Tel: 00213.662262889; E-mail: deghdeghkhaled@gmail.com


Abstract

Introduction:

An association between chronic Obstructive Pulmonary Disease (COPD) and bronchiectasis has been observed. However, the incidence of this association is variable. The current use of high-resolution Chest Thoracic (CT) scans in patients with COPD has contributed to its demonstration. It is comorbidity or even an overlap syndrome. The aim of this study is to determine the characteristics of bronchiectasis in patients with COPD at the Annaba University Hospital in Algeria.

Subjects and Methods:

We prospectively included patients hospitalized at the Annaba University Hospital in Algeria between 1st January, 2013 to 31st December, 2015. All patients were hospitalized for an exacerbation of COPD. One hundred and twelve patients (108 men and 04 women) were enrolled in this study. These patients were classified into two groups: G1 (COPD without bronchiectasis) and G2 (COPD with bronchiectasis).

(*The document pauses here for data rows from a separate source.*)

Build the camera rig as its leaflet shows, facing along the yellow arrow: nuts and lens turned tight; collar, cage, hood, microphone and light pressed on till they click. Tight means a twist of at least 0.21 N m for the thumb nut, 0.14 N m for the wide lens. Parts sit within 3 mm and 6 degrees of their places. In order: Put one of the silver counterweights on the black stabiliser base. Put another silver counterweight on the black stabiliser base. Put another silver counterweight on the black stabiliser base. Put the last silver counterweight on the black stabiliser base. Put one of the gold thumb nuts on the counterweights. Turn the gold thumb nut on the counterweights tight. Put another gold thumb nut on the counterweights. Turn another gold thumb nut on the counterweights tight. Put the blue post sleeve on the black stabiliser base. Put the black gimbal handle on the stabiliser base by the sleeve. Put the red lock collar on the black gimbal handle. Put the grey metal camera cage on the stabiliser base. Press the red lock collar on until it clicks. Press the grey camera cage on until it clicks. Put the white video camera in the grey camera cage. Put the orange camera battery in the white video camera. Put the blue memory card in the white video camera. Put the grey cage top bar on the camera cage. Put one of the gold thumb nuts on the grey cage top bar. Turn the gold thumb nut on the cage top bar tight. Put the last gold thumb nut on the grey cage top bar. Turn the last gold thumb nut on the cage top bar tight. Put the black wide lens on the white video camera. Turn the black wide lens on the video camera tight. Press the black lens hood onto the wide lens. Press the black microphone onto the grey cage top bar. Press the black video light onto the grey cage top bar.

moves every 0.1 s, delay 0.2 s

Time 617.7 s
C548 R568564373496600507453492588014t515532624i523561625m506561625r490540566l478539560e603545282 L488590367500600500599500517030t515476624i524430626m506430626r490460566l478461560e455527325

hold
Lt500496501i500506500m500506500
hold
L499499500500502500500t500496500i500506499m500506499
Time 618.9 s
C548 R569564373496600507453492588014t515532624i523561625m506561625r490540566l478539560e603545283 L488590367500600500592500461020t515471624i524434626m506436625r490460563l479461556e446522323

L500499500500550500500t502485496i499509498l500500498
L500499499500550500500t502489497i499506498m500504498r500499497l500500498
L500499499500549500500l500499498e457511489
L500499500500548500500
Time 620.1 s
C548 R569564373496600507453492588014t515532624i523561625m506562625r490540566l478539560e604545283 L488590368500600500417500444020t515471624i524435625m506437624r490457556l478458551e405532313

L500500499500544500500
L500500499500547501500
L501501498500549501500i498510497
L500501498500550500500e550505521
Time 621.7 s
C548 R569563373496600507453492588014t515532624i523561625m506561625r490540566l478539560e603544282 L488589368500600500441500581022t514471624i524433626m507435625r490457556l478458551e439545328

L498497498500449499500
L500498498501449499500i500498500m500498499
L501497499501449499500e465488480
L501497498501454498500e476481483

The parameters considered for both the groups were the length of hospitalization, comorbidities as per the Charlson index, number of exacerbations in the previous year, quality of life assessed by the Saint Georges questionnaire, a spirométrie, and C. reactive protein (CRP). The diagnosis of exacerbation, bronchiectasis, and COPD was made. The data collected were statistically analyzed using SPSS/version 16. Parametric data were expressed as mean ± SD, and non-parametric data were expressed as the number and percentage of the total. In all tests, a p-value <0.05 was considered significant. Multivariate logistic regression analysis was performed for statistically significant variables.

Results and Discussion:

One hundred and twelve patients (108 men and 04 women) were included in the study. The demographic characteristics of the patients were: age (69.49 years ± 8.15), smoking (53.21 ± 48 p/y), and FEV1(42.55 ± 18.90 l/s). Of the 112 cases included, 21 had COPD associated with bronchiectasis (18.75%). This bronchiectasis was of cylindrical type in the majority of patients, i.e., 17 (80.95%), saccular in 03 cases (14.28%), and mixed in only one case (04.77%). Lesions were bilateral in 16 patients (76.19%) and unilateral in 05 patients (23.81%). FEV1 in the COPD group associated with bronchiectasis was more severe (48.7 ± 6 l/s vs. 40.2 ± 3 l/s) (OR=4.3187; 95% C.I =2.6301 - 6.8740; p <0.017). Furthermore, we noted that the length of hospitalization, the exacerbations during the past year, the CRP rate, the total score of the Saint Georges questionnaire, and the sputum purulence were statistically significant variables with an Odds Ratio significant in the COPD bronchiectasis association

Conclusion:

The diagnosis of bronchiectasis should be more efficient in patients with COPD with a severe respiratory deficit, purulent sputum, accelerated CRP, and deterioration in the quality of life.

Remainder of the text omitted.